Is it all right to swear on the job?

In a potty-mouthed age, it seems everyone is lobbing F-bombs. But is there a risk, both legally and for your reputation?

During my first weeks on the job in a brief and non-illustrious stint as a communicator some years ago, I forgot to pull the trigger on a scheduled press release.

An senior executive from our company phoned me from his office down the hall and set my ear ringing with shouted rebukes. Yet when I hung up, all I recalled were the F-bombs—not anything he might have wanted me to do next.

Did I understand that I’d blown it? Oh, you bet. Was the profanity effective? Your call.

That’s the thing about swearing at work—or, less often, in written communications. It might just be counterproductive. For some (especially younger workers) curses are as unremarkable as dropping a “you know” into a sentence. Others find it distracting or off-putting.

Overlapping the two are those who distinguish between cursing at someone, and the overexcited co-worker who slips into profanity when regaling the lunchroom with the time he was hiking in Oregon and came face to face with a f—ing Sasquatch.

So is cursing a good idea at work, or not?

Preserving workplace decorum

Employers’ policies and guidelines often mandate that colleagues speak to one another respectfully, says Jessica Golden Cortes, and attorney with the New York firm of Davis & Gilbert LLP.

In certain states such as California, employers of a certain size must train managers in anti-abusive workplace conduct, she says. This includes instructing managers not to swear at their subordinates because it might be perceived as “abusive” and could contribute to a perceived hostile work environment.

“While it would not likely be practical to forbid swearing in the workplace altogether, or to try to enforce that on a daily basis,” Golden Cortes says, “certainly employees should be encouraged to speak to one another respectfully at all times, and to do their best not to swear, and certainly not to direct expletives at other colleagues.”

Two sides to every blue streak

Whatever your stance on workplace cursing, you’ll find arguments to bolster your case. Citing a study by, a Forbes piece titled “Is Swearing Appropriate At Your Work?” stated that 81 percent of employers surveyed believe swearing at work “brings an employee’s professionalism into question.”

If, on the other hand, you enjoy spouting off like Tony Soprano, a host of articles offer their support. A Chicago Tribune columnist insists that “swearing at work is just fine.” The Atlantic wants you to know that “profanity can help you seem more likable.” (The publication perhaps undercuts its thesis by drawing examples from the least likeable class of homo sapiens on earth: politicians.)

A Bloomberg story reports, “It’s normal for millennials to say ‘s—’ and ‘f—’ at work, and new research finds that younger women are among the most likely demographic to drop the f-bomb in the office.”

The proliferation of in-office cursing is a manifestation of a greater cultural change.

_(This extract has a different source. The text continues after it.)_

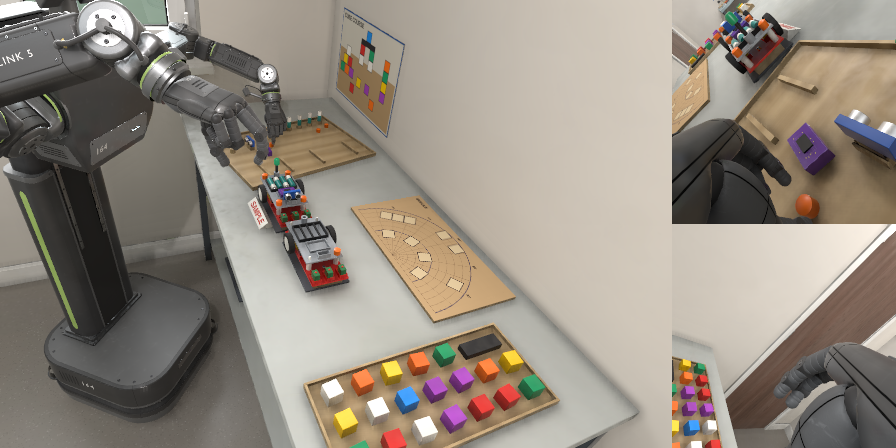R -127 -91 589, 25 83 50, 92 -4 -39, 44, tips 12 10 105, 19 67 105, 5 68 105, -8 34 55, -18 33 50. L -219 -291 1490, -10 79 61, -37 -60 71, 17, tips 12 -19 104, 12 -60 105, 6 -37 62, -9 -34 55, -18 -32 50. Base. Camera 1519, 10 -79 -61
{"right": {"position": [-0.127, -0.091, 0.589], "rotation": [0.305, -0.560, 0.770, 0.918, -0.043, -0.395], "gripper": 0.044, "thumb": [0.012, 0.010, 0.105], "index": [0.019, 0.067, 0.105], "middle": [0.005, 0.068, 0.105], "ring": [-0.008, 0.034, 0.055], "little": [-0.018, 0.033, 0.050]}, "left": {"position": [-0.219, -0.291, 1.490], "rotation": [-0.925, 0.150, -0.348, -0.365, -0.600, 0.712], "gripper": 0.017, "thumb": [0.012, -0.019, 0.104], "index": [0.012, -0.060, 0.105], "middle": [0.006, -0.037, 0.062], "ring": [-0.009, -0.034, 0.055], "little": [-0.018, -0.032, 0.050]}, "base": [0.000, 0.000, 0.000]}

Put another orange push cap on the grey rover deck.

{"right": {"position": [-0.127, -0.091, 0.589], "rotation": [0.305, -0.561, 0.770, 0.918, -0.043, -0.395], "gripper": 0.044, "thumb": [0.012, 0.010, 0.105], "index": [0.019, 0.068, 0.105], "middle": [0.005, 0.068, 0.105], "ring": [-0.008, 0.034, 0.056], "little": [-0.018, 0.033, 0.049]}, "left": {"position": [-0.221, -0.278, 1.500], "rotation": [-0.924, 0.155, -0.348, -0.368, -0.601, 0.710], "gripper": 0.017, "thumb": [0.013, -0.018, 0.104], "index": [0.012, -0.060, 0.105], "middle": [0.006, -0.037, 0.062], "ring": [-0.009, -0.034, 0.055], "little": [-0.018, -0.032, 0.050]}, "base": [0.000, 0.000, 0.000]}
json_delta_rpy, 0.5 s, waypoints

Broadcast television, once careful to stick to G-rated language, has expanded its lexicon of epithets. Literary publications that once blanched at vulgarisms now dump them like tapioca pearls into bubble tea.

It was already quaint in 1984 when an archivist at a New Yorker-like magazine in Jay McInerney’s novel “Bright Lights, Big City” complained about “a certain so-called film critic … [who] has trashy taste, not to mention a filthy mouth.” The archivist pulls out a bound copy and shows the protagonist precisely when a certain four-letter word first appeared: There! In 1976! Yet a search of The New Yorker archives this week revealed “about 1,800 results” for the F-bomb, most notoriously when it was used it five times in one sentence.

Falling back on grawlixes

The Tribune column cites a study that found that “profanity was associated with less lying and deception at the individual level, and with higher integrity at the society level.” Count me skeptical, but it’s amusing to read this in a publication where the writer must resort to cartoon grawlixes (“%$&# you”) to make his argument.

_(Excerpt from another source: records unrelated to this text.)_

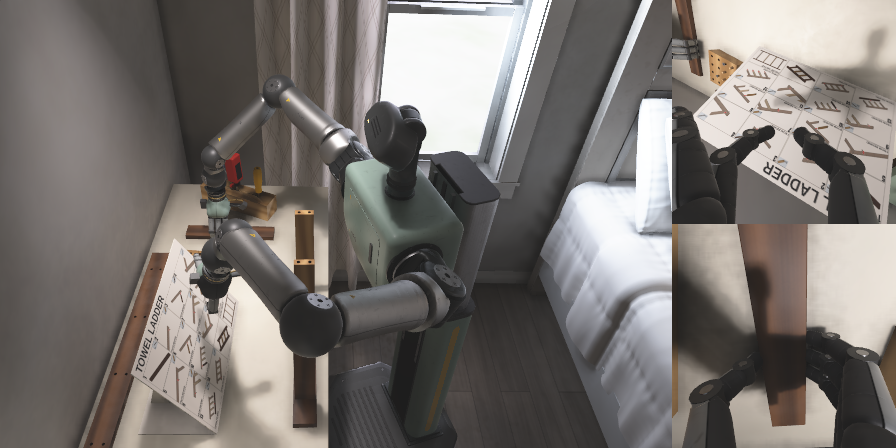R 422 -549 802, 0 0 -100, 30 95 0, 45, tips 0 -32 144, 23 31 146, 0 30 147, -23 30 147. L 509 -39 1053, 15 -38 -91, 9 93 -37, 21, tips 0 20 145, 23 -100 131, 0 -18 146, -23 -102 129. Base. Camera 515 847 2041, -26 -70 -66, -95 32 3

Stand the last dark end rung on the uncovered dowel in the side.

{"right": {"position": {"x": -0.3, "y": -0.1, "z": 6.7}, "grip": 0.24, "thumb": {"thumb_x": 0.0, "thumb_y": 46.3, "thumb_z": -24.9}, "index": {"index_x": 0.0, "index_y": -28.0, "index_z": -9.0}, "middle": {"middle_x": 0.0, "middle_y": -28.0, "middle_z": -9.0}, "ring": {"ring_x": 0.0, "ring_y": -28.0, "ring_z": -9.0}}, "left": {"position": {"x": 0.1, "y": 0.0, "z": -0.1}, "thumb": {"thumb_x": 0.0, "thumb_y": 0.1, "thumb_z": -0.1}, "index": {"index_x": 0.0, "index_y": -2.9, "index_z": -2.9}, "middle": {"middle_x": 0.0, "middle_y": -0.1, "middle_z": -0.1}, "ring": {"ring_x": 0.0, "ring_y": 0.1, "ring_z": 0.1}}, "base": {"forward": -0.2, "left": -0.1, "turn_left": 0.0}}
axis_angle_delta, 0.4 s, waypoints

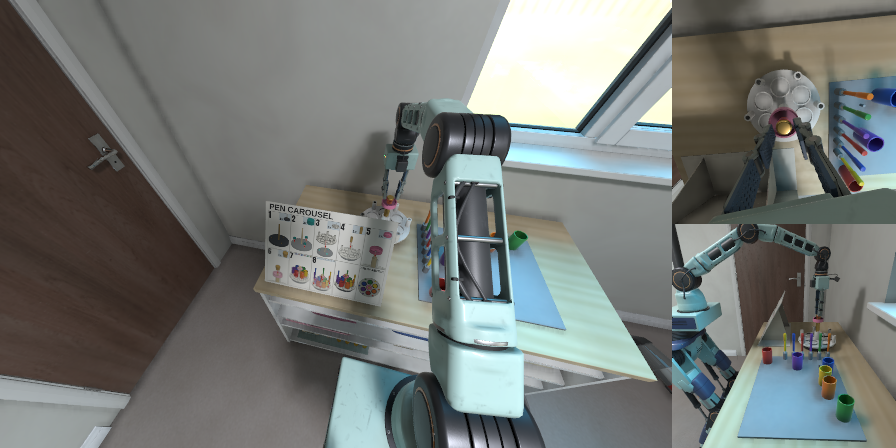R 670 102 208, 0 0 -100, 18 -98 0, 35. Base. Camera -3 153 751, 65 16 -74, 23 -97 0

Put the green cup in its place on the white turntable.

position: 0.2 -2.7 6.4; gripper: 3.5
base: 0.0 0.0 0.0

Few organizations drop curses into their outward-facing communications, although one occasionally runs across consultants who salt their blog posts with potty-mouthed prose. Red Bull surely is responding to its demographic when it balances 11 F-words with 11 s–ts in a brand journalism piece called, “2 Sketchy Days With Mac DeMarco.”

Forbes urges a broader view, stating that rather than listing inappropriate words, “we’re more interested in the message people are sending at work. Do your words inspire greater engagement, commitment, and performance? Or do they suck the energy out of the people around you—curse words or not?”

Still another way to look at swearwords is that they are headlice on the language, like the “ums” and “you knows” that are so difficult to groom from our conversations. If you get in the habit of saying them, they are nearly impossible to get rid of.

And if words risk offending people and add zero meaning, perhaps it’s worth combing them out.